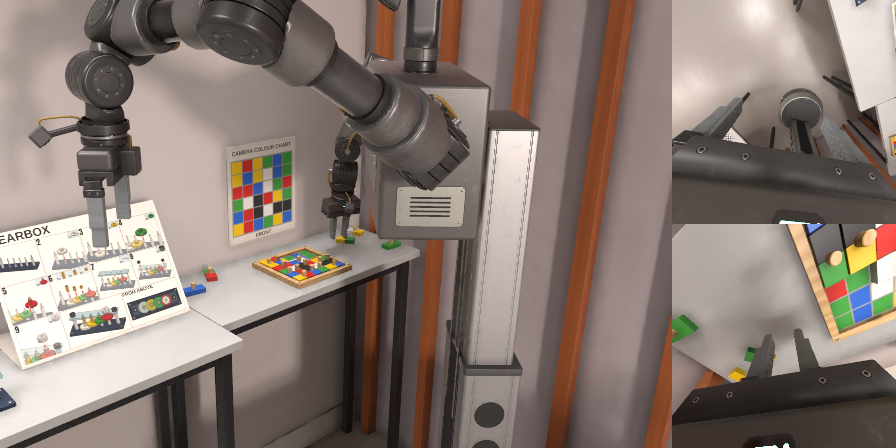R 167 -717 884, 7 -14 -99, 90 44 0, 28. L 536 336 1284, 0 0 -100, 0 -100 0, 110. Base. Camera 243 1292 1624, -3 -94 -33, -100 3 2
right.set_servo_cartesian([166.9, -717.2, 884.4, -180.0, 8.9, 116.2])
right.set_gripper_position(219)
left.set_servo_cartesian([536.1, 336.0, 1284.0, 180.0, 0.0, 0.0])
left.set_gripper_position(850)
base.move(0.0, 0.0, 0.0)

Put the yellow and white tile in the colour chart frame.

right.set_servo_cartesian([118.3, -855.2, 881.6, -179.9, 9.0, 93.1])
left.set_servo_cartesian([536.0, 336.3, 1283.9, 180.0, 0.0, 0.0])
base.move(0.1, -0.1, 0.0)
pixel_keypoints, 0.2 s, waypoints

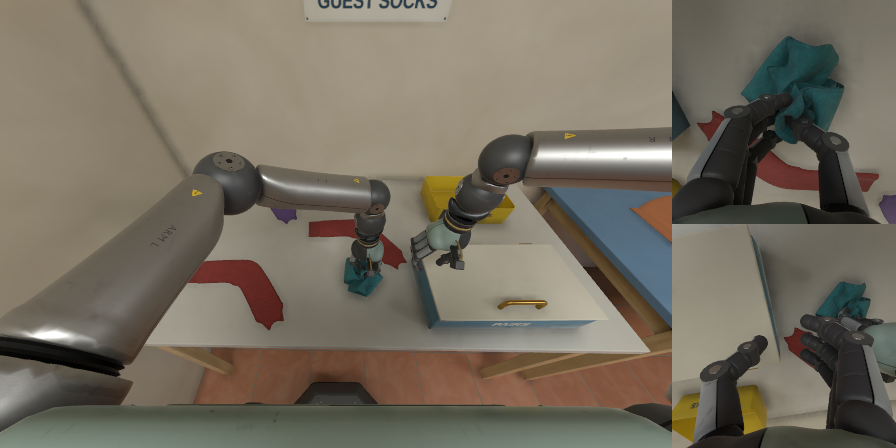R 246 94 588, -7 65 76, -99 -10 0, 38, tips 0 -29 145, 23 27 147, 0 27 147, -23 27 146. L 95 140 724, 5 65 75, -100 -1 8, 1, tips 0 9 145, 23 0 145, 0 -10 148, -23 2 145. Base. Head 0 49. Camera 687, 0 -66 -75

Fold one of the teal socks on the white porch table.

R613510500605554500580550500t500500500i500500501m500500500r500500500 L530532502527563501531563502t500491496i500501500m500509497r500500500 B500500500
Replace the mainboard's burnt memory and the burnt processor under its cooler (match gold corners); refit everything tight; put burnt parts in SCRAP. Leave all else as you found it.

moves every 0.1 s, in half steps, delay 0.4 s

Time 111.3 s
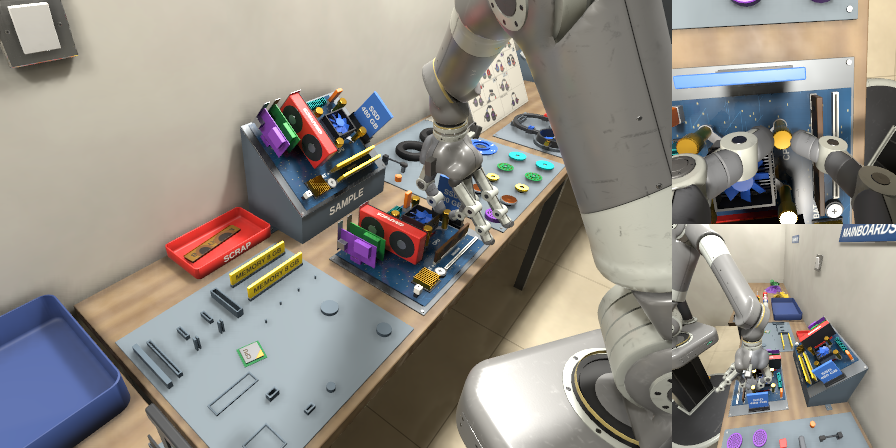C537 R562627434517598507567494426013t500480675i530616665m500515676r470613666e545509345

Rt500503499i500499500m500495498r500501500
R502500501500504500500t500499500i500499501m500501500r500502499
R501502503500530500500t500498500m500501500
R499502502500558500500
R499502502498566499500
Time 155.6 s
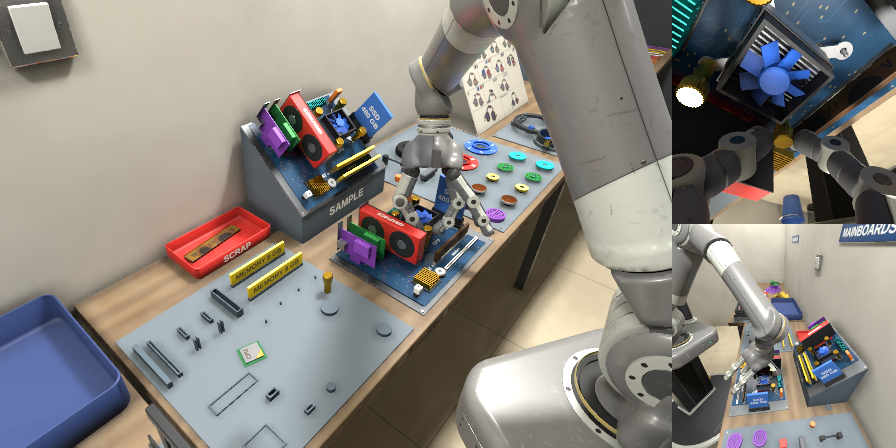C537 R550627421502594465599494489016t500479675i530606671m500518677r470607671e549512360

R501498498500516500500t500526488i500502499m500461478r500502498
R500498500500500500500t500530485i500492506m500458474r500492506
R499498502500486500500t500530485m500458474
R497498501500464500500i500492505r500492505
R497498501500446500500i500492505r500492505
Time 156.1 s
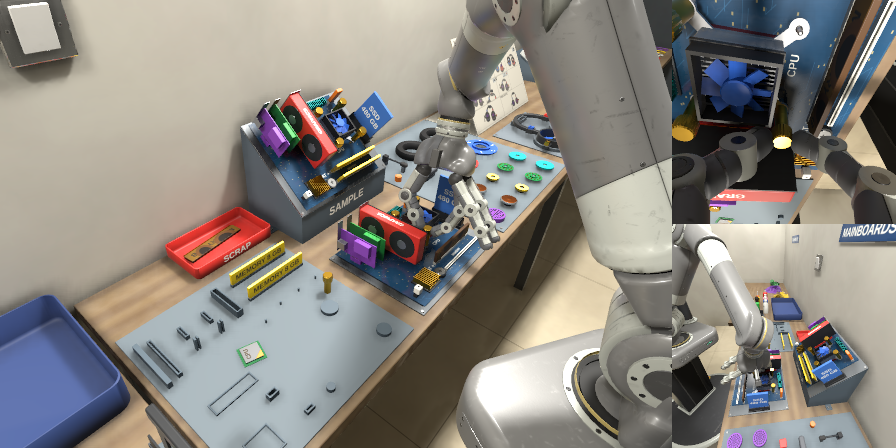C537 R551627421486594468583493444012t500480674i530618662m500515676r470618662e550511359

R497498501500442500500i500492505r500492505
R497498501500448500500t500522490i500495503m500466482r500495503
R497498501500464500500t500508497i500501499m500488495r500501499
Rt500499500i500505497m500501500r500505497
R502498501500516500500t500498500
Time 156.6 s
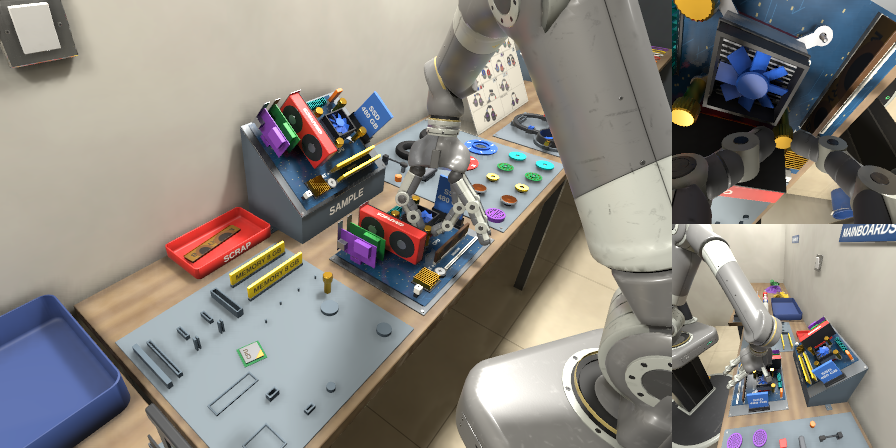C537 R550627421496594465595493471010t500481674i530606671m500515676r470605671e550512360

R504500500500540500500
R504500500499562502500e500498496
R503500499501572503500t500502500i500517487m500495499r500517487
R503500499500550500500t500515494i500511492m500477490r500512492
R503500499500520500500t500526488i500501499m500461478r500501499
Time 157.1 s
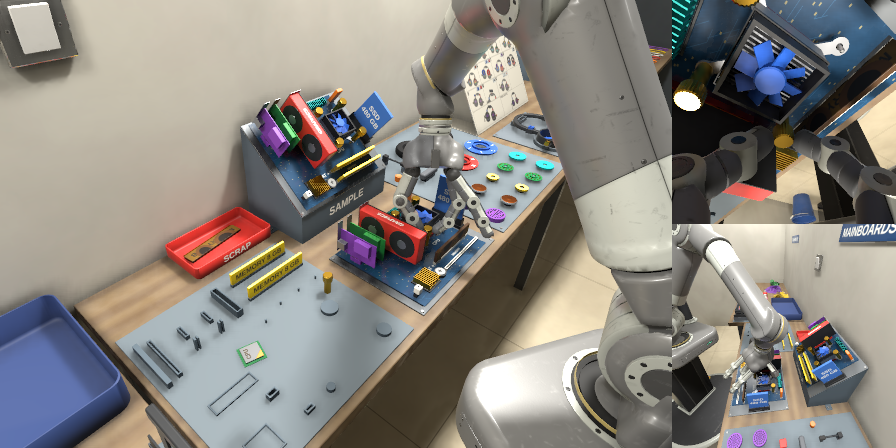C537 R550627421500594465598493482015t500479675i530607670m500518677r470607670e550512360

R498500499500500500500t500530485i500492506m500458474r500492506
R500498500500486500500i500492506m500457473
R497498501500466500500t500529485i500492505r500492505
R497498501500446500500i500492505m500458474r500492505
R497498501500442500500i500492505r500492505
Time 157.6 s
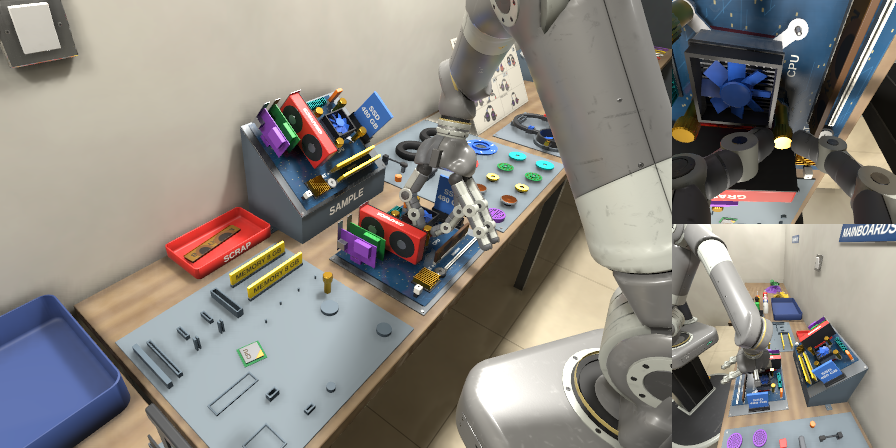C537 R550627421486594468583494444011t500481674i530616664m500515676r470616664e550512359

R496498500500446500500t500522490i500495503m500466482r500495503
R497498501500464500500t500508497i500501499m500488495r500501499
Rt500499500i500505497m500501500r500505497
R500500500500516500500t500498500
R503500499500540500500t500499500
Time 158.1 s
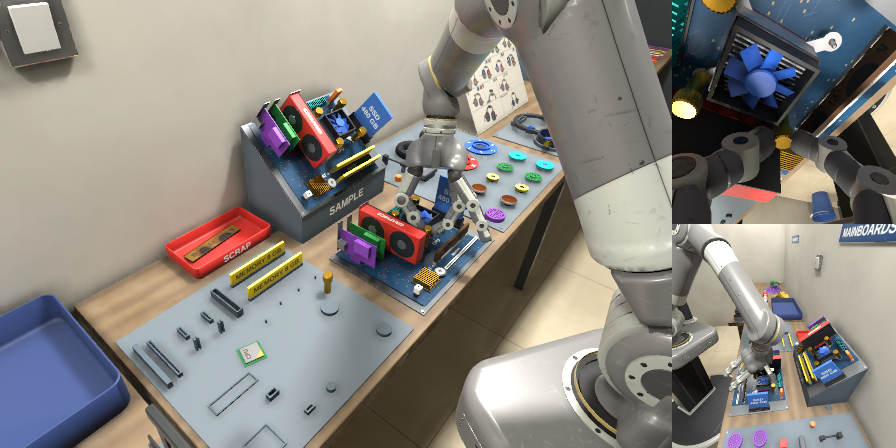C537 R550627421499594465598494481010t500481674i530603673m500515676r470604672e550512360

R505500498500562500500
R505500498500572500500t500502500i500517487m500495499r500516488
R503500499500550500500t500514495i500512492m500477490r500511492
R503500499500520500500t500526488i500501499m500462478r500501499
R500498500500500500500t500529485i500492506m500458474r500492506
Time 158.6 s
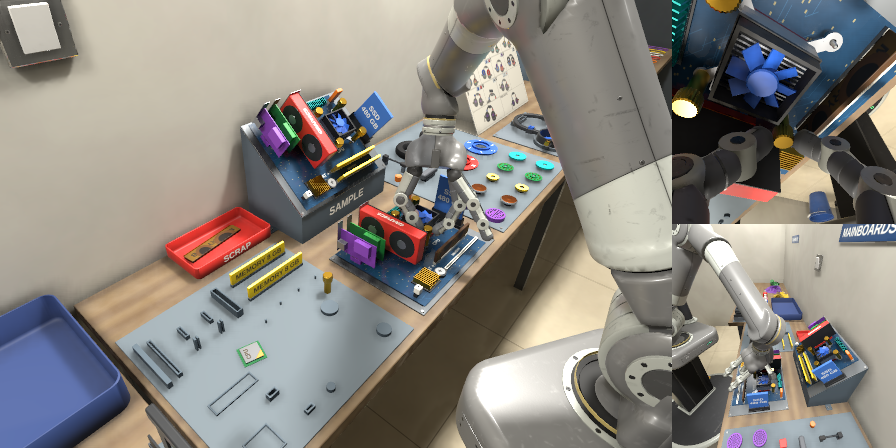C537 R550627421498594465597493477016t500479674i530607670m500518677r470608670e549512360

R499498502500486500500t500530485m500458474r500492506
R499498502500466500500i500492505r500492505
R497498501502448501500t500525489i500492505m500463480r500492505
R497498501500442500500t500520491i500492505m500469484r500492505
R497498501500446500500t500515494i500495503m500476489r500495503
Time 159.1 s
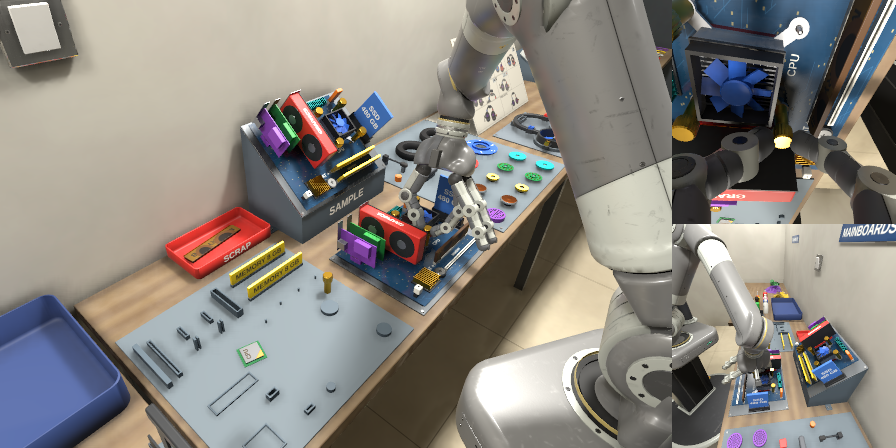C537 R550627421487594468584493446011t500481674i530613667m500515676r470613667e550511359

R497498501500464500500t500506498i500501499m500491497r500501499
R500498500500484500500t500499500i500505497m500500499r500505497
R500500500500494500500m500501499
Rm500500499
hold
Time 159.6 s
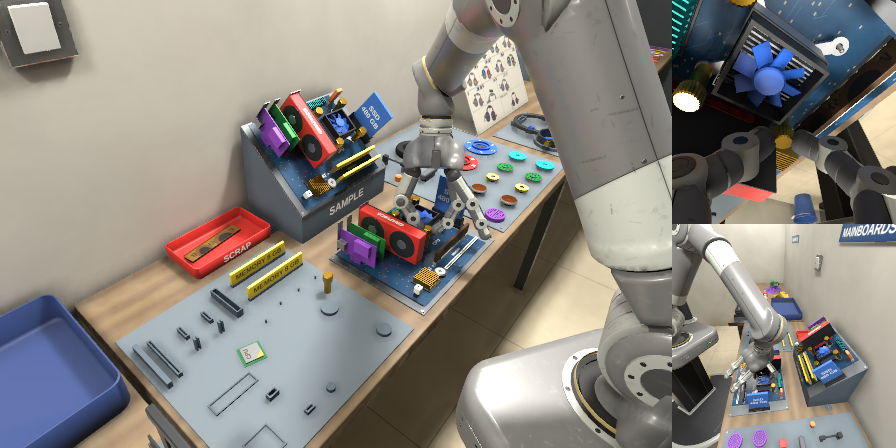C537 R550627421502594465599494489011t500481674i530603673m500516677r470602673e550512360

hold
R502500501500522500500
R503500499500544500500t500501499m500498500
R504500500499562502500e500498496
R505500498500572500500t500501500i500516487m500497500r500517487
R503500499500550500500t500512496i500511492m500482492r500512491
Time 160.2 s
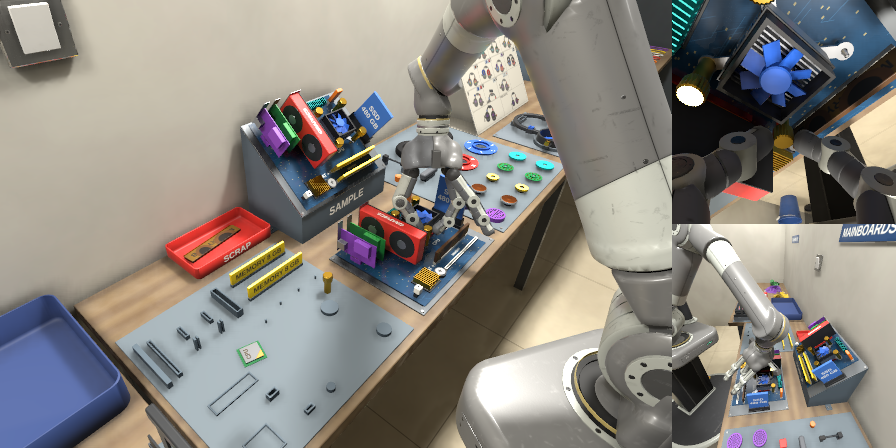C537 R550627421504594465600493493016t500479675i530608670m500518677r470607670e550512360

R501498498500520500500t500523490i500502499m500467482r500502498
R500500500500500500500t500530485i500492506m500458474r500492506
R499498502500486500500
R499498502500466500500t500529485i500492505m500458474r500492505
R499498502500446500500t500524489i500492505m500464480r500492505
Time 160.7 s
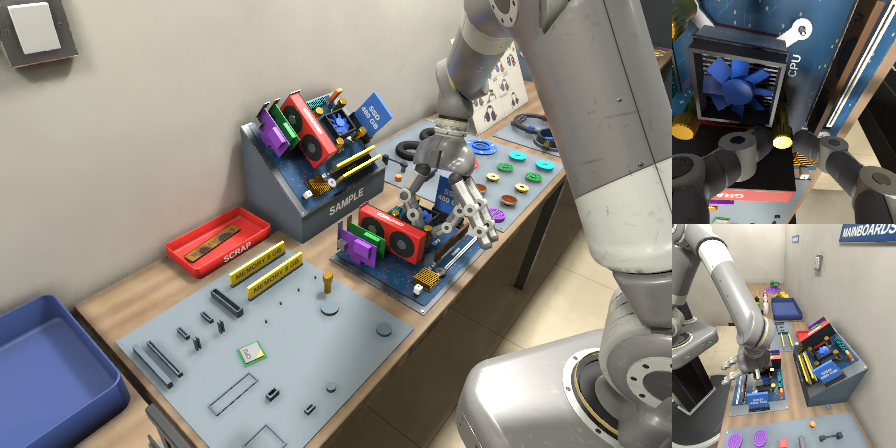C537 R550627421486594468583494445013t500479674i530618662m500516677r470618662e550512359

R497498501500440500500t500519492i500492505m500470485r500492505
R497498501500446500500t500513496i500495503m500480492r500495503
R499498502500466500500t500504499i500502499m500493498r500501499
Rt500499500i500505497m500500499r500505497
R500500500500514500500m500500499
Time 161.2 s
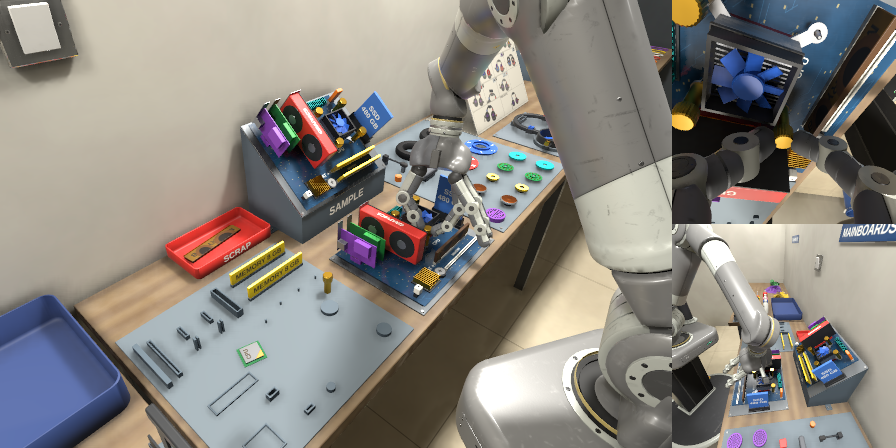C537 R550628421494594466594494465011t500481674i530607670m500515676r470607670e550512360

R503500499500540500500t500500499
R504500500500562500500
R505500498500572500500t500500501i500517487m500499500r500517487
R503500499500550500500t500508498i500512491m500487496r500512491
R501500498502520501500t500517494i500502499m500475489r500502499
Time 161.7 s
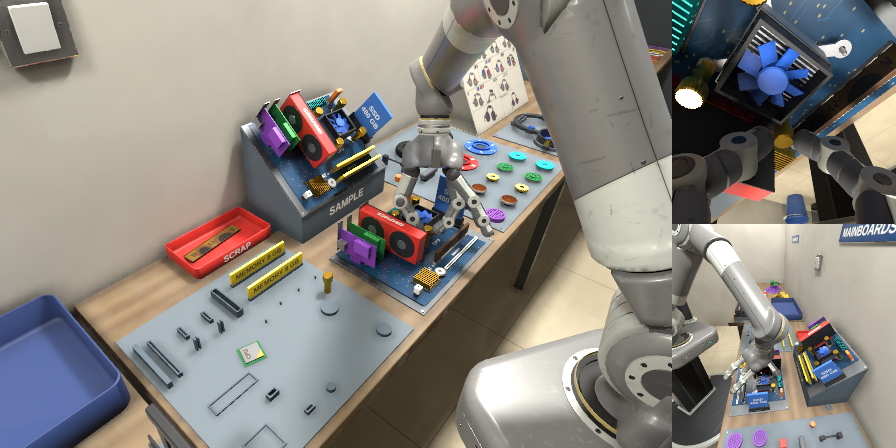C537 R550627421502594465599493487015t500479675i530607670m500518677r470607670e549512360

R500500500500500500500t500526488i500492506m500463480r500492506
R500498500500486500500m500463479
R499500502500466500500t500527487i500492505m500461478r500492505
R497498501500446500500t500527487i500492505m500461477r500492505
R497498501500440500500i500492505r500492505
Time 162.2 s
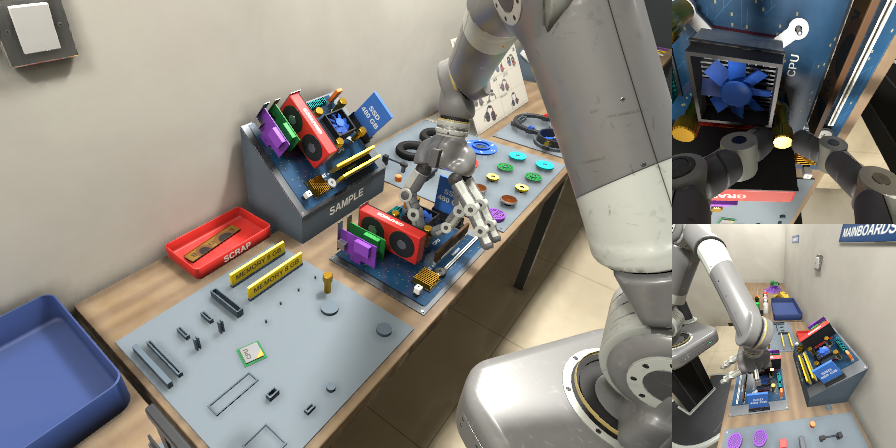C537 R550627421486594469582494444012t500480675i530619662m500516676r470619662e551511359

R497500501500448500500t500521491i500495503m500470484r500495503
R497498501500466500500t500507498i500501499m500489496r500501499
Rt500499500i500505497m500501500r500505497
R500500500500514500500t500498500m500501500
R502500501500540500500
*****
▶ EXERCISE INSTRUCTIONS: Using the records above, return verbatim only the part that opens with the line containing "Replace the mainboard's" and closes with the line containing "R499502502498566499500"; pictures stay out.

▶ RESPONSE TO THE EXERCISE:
Replace the mainboard's burnt memory and the burnt processor under its cooler (match gold corners); refit everything tight; put burnt parts in SCRAP. Leave all else as you found it.

moves every 0.1 s, in half steps, delay 0.4 s

Time 111.3 s
C537 R562627434517598507567494426013t500480675i530616665m500515676r470613666e545509345

Rt500503499i500499500m500495498r500501500
R502500501500504500500t500499500i500499501m500501500r500502499
R501502503500530500500t500498500m500501500
R499502502500558500500
R499502502498566499500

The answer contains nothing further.